The long "Procession of Ancestral Brutalism" embraces the squall of black metal, but with a distinct sound and structure that contradicts the genre’s infatuation with muffled flatulent production and cookie monster vocals. Aided by Nachtmystium’s Blake Judd on vocals and guitar, it’s not surprising that it conjures images of black metal, but the complex layering of guitars over Hannum’s almost prog-rock synth lines and Scherer’s freak out drumming, all with a cavalcade of vocal parts sounding like Mayhem and Can battling it out with neither side dominating the other.

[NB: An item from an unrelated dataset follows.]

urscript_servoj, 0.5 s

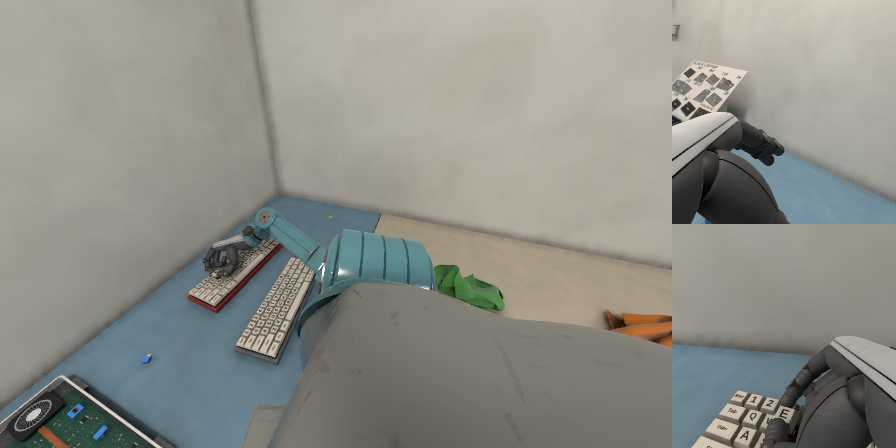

The closing "The Columnless Arcade" features the same line-up, with the addition of Yakuza’s Bruce Lamont on saxophone. The screamed tortured vocals and rapid staccato guitar also give a metallic sheen to the proceedings, but there is a greater aridness to the track, a bit more light let in. Shades of the post-punk guitar sound that appeared on the recent 7" split with Harpoon are here as well, giving a purer tone and color than other artists are usually able to muster.
Between these longer pieces linger a few shorter, more sparse instrumental bits that are no less captivating. The sustained organ and insect saxophone of "Between Barrows" have a meditative quality that fits well between the louder, more boisterous tracks. Similarly, "Antediluvian Territory," which sits as the penultimate track, is a sparse duet of organ and guitar, which soars and rings on with a melancholy beauty that calls to mind, at least in mood, some of the best moments of the Cure’s Seventeen Seconds for some reason.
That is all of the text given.